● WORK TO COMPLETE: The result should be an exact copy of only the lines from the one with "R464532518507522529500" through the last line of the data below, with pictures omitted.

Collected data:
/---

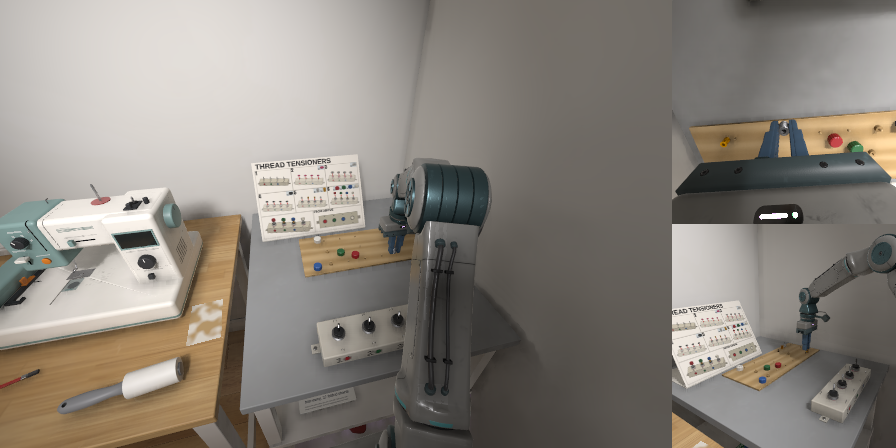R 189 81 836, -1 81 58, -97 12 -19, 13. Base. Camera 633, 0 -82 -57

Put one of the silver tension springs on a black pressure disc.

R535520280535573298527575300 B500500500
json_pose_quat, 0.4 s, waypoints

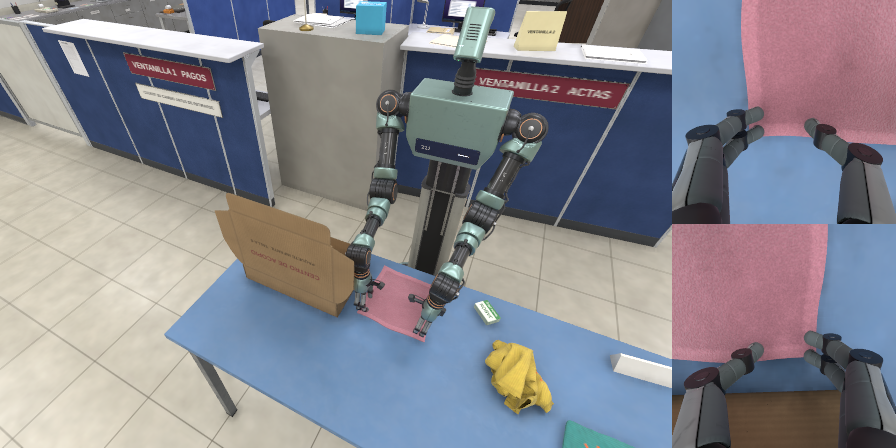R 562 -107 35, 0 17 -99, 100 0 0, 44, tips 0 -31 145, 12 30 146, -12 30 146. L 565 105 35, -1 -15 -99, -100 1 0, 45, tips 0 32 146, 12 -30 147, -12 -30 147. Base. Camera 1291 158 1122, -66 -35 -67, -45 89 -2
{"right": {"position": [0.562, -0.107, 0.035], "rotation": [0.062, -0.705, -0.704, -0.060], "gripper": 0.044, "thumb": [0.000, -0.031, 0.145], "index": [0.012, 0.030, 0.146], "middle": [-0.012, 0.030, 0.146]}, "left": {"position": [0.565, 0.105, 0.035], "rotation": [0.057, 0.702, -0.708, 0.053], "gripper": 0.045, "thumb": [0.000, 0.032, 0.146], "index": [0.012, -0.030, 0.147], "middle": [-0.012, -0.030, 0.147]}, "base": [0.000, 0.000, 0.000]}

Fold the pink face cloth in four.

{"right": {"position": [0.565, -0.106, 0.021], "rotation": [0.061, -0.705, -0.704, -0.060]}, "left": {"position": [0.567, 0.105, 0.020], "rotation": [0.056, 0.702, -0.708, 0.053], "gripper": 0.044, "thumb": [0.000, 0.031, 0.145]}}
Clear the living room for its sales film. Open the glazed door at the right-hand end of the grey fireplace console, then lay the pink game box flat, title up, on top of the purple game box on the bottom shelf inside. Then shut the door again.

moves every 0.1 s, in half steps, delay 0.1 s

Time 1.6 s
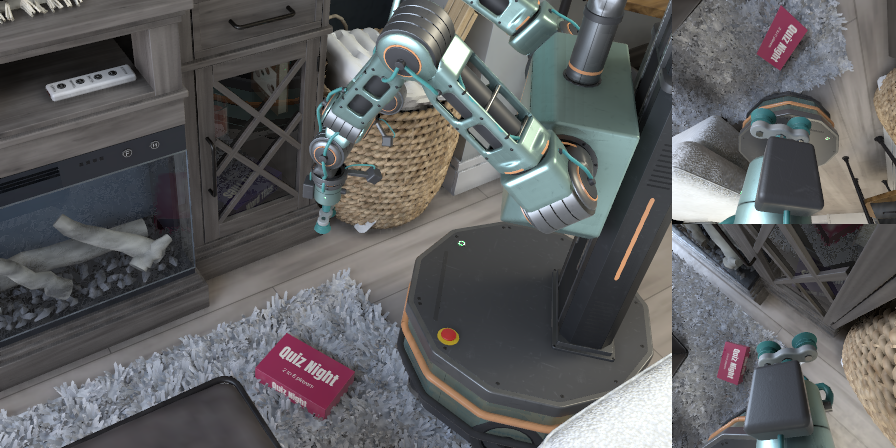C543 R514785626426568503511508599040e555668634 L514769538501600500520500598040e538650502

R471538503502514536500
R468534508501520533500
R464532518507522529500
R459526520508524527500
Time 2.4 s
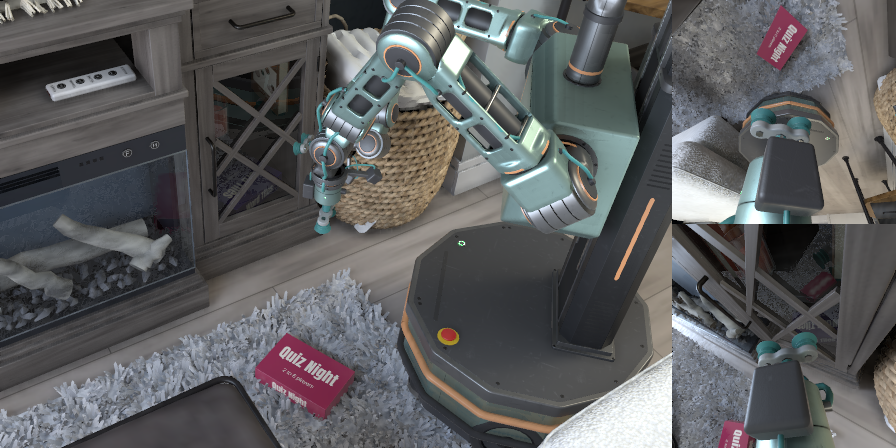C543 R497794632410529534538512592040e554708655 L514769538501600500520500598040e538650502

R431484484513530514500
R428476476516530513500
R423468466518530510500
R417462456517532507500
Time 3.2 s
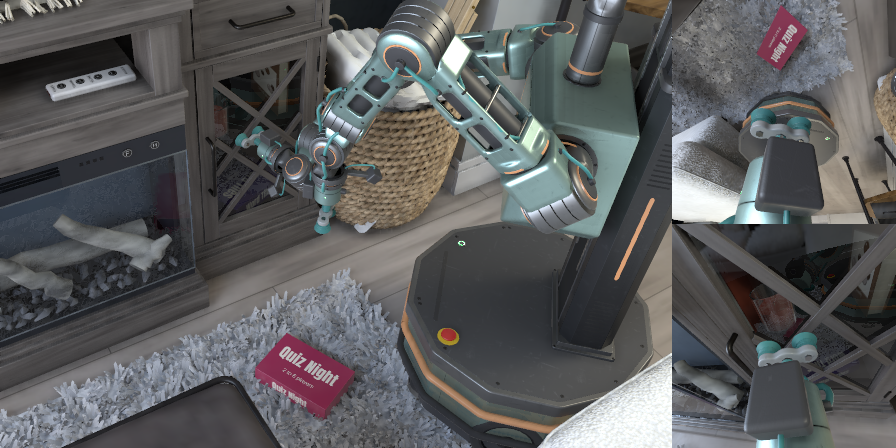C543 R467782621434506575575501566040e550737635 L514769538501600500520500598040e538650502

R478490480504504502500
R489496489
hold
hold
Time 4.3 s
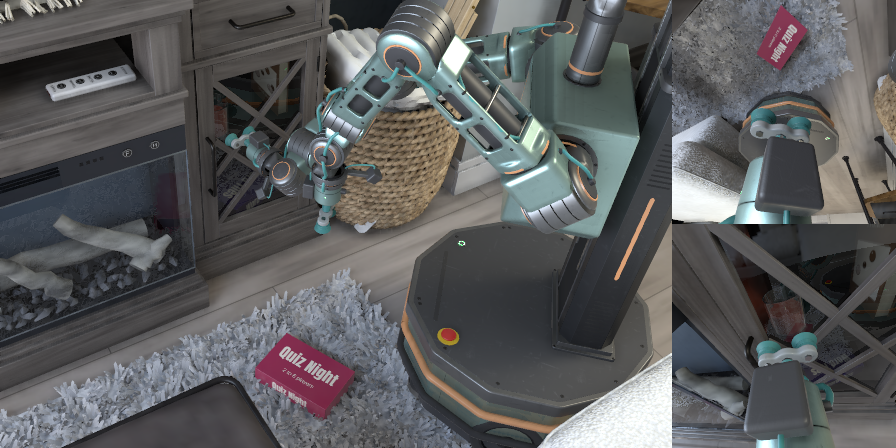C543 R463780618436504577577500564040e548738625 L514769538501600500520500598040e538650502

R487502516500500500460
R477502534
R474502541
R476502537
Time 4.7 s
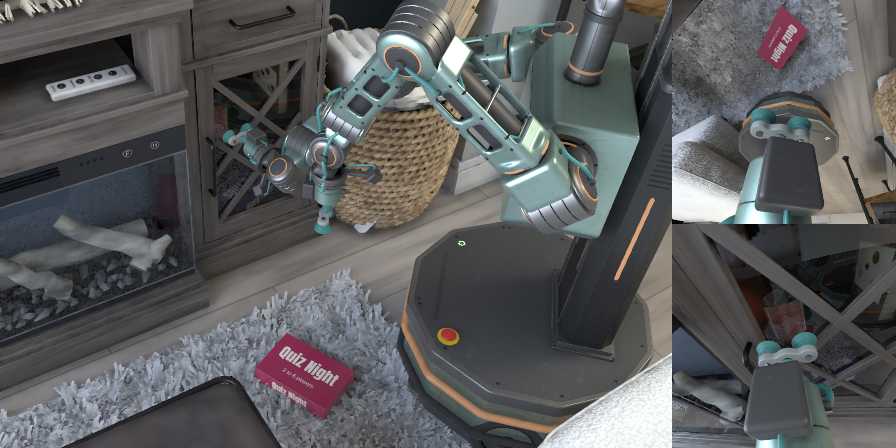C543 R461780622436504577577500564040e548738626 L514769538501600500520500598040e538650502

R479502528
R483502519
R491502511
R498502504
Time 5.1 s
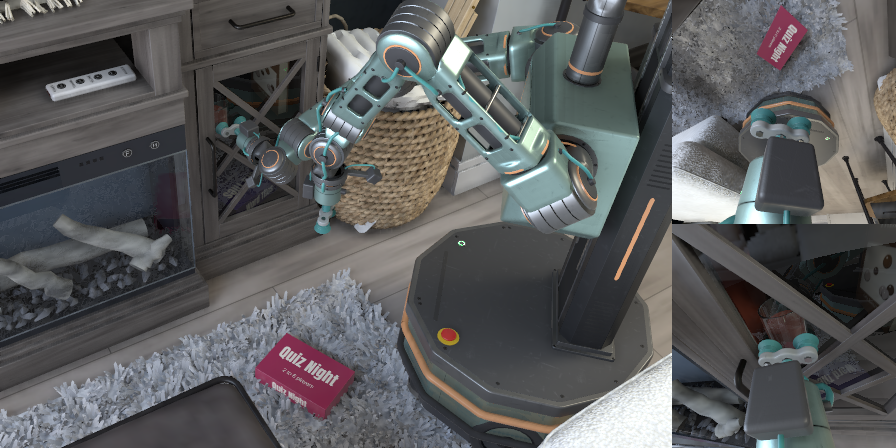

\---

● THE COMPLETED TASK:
R464532518507522529500
R459526520508524527500
Time 2.4 s
C543 R497794632410529534538512592040e554708655 L514769538501600500520500598040e538650502

R431484484513530514500
R428476476516530513500
R423468466518530510500
R417462456517532507500
Time 3.2 s
C543 R467782621434506575575501566040e550737635 L514769538501600500520500598040e538650502

R478490480504504502500
R489496489
hold
hold
Time 4.3 s
C543 R463780618436504577577500564040e548738625 L514769538501600500520500598040e538650502

R487502516500500500460
R477502534
R474502541
R476502537
Time 4.7 s
C543 R461780622436504577577500564040e548738626 L514769538501600500520500598040e538650502

R479502528
R483502519
R491502511
R498502504
Time 5.1 s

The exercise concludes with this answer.